To evaluate the overall impact of changes in multiple metrics, we define a potential climate damage index (PCDI) that synthesizes the six key climate metrics outlined in section 2.2. PCDI is the number of climate metrics that show trends in a direction that has potential to adversely impact the yield, quality aspects such as sweetness, color, cosmetic damage, storability or other characteristics that affect marketability. This index highlights regions where apple production may face increased risks due to climatic trends. Here, we assume that positive trends in cold degree days, GDD during bud-break and bloom, GDD for overall growth, extreme heat days, and warm nights, and negative trends in CPs have the potential for negative impacts. An additional assumption is that local production is adapted to local climatology. We note the caveat here that the impact of these climate trends on apple production characteristics can vary across different regions of the U.S. For instance, increased GDD might be beneficial in colder regions while detrimental in relatively warmer southern regions.
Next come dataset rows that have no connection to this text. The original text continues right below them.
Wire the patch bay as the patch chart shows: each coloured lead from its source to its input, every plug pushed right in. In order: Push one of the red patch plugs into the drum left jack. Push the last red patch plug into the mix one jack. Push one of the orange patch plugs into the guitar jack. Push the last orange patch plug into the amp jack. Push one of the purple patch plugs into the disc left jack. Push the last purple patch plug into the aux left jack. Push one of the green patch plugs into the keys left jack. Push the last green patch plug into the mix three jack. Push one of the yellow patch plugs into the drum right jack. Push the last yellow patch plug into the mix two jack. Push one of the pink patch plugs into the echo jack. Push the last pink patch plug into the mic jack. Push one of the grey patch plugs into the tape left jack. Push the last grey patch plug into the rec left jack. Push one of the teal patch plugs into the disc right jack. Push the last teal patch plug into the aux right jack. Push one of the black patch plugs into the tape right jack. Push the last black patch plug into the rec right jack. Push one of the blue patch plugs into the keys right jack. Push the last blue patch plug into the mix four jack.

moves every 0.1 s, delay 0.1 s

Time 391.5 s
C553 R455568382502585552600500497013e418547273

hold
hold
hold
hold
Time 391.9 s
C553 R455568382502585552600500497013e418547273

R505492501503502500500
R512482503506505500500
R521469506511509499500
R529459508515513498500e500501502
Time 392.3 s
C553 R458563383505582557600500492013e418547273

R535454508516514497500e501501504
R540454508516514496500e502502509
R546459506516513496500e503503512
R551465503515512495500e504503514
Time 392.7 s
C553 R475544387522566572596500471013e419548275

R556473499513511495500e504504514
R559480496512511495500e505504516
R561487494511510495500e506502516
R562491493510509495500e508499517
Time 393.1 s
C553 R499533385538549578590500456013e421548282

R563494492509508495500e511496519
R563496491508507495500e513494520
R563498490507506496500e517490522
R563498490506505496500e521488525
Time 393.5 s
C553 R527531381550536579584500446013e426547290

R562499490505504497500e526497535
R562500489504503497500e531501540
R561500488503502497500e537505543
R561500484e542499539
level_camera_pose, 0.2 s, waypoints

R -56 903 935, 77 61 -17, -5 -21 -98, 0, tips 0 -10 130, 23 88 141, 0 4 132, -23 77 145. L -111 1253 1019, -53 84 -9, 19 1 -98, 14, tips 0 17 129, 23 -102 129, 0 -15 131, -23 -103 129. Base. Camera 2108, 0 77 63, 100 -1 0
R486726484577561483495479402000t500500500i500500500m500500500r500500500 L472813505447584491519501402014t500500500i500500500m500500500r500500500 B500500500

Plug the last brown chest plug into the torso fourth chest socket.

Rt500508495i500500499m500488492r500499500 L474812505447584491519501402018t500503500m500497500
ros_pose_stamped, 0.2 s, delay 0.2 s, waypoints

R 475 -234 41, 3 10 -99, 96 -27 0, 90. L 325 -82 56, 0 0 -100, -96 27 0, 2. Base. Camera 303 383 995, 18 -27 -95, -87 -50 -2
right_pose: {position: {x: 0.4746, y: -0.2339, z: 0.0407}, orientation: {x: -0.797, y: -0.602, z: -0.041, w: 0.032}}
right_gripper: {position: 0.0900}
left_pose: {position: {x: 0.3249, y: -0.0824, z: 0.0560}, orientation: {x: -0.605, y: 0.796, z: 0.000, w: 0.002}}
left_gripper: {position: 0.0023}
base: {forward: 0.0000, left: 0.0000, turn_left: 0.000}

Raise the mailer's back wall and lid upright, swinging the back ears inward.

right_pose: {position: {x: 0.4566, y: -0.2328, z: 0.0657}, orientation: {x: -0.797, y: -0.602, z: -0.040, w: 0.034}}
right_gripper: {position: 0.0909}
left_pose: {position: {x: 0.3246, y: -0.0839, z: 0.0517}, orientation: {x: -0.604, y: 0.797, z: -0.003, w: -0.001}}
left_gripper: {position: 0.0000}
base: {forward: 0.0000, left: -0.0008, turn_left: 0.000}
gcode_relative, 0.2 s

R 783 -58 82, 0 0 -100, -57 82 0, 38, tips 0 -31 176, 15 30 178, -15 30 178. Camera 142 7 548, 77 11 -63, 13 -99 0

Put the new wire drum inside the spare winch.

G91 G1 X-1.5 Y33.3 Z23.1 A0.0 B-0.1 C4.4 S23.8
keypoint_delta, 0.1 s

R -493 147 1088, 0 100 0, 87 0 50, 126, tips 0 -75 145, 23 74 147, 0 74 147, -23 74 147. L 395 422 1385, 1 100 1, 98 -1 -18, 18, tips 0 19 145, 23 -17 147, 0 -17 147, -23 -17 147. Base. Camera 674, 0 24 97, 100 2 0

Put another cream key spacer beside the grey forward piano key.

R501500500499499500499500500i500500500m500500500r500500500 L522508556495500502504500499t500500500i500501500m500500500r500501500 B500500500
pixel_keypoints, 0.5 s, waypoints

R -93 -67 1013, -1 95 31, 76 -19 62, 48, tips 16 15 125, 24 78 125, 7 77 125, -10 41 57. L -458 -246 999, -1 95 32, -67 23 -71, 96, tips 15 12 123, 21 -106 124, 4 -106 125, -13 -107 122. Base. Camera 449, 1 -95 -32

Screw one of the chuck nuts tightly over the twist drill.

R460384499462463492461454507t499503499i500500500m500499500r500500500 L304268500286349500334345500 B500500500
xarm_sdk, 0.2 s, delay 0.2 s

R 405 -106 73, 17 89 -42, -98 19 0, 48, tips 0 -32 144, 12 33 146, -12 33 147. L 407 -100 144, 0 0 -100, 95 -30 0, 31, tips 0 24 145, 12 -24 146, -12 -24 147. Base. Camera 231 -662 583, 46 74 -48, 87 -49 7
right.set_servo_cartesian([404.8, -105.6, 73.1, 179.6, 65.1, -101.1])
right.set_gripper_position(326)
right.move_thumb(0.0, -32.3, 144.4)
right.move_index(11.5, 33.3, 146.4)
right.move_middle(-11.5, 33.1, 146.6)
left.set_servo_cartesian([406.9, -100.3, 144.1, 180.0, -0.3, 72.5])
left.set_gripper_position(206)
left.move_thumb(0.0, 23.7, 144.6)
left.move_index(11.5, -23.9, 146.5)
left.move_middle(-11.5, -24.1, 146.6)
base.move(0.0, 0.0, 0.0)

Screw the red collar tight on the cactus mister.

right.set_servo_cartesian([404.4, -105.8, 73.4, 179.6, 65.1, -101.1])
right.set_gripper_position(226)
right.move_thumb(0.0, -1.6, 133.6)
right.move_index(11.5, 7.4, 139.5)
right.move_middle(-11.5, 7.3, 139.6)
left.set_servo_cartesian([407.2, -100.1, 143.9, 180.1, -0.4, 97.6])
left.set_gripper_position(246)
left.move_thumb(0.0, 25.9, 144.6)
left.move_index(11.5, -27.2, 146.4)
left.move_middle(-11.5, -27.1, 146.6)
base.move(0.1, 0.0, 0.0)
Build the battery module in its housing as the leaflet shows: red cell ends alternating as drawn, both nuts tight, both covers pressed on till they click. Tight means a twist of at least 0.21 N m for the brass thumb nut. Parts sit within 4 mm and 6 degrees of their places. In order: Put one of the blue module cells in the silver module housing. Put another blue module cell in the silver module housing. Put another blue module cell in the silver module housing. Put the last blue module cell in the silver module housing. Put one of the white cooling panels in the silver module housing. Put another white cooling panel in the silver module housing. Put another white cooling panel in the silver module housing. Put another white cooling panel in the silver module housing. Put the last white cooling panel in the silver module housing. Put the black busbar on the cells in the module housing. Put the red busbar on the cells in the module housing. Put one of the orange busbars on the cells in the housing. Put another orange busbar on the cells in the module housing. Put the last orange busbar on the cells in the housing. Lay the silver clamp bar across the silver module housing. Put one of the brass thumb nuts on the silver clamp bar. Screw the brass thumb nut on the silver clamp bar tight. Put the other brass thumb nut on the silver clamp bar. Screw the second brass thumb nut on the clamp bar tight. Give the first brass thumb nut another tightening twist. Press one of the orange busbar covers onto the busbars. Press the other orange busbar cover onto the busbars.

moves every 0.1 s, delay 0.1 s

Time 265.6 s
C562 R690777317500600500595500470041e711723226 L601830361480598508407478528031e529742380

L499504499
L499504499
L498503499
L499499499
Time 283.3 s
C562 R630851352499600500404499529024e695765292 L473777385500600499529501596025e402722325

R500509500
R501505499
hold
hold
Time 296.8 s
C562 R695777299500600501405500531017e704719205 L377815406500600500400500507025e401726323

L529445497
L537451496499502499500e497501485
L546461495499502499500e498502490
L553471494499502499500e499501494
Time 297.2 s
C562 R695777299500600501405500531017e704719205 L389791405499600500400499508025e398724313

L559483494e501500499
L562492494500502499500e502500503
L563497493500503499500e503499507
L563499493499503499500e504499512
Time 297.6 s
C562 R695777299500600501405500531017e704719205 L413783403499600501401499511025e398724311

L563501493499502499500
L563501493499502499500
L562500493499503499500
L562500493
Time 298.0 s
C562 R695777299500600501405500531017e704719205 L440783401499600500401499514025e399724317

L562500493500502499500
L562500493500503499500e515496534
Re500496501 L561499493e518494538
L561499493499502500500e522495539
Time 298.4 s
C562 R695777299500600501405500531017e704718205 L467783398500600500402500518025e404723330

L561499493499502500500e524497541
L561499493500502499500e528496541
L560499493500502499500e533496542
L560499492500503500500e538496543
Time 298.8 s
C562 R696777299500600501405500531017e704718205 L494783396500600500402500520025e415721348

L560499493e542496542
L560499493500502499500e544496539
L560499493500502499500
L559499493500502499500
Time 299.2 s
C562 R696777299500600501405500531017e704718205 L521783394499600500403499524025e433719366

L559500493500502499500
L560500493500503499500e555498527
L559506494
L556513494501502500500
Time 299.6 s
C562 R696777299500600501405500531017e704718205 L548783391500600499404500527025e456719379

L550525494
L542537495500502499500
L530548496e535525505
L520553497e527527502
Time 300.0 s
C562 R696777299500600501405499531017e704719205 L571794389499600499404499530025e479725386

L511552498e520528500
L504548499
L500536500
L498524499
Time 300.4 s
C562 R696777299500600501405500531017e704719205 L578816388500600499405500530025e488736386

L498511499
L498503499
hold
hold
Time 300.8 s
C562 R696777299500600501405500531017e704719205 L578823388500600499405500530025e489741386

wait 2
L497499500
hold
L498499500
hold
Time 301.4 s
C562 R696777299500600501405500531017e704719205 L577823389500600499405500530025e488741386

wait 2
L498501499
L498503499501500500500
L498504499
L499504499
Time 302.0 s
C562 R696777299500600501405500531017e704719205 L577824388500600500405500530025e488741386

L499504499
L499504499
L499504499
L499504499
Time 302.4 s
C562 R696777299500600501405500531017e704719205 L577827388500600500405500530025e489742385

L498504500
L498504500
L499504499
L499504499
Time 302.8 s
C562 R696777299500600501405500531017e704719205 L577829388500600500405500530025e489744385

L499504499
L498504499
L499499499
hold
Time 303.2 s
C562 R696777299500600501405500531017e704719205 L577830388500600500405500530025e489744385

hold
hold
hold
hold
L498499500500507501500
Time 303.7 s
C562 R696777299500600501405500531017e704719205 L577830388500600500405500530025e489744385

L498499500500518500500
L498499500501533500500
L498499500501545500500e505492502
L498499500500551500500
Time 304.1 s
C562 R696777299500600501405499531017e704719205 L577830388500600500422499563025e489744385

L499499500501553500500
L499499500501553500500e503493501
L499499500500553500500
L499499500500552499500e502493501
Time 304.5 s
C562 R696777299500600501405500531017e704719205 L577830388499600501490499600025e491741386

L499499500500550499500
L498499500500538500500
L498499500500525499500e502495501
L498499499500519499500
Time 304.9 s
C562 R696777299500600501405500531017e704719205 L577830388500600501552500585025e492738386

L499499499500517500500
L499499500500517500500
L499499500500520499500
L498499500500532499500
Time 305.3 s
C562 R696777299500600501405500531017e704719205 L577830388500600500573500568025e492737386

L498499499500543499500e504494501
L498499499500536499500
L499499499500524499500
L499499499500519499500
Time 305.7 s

Note, we did consider using a weighted index of these metrics. However, these metrics have relevance for different aspects of apple growth and quality and there is no research to justify weights to assign to different metrics.

Figure 3 shows the spatial patterns of the climatology and decadal trends in two metrics—cold degree days that capture the risk of lethal conditions and CPs that capture chilling accumulation that is beneficial for apples. Parts of the Northern Great Plains, Midwest, and Northeast typically experienced an average of 900–1500 cold degree-days per season (figure 3(A)). Several southern states experience fewer cold degree-days (∼0–150). Cold degree-days decreased across most of the northern U.S., with the most pronounced declines of up to 70-degree-days/decade across the Rocky Mountains located in the Northern Great Plains and parts of the Southwest (figure 3(i)).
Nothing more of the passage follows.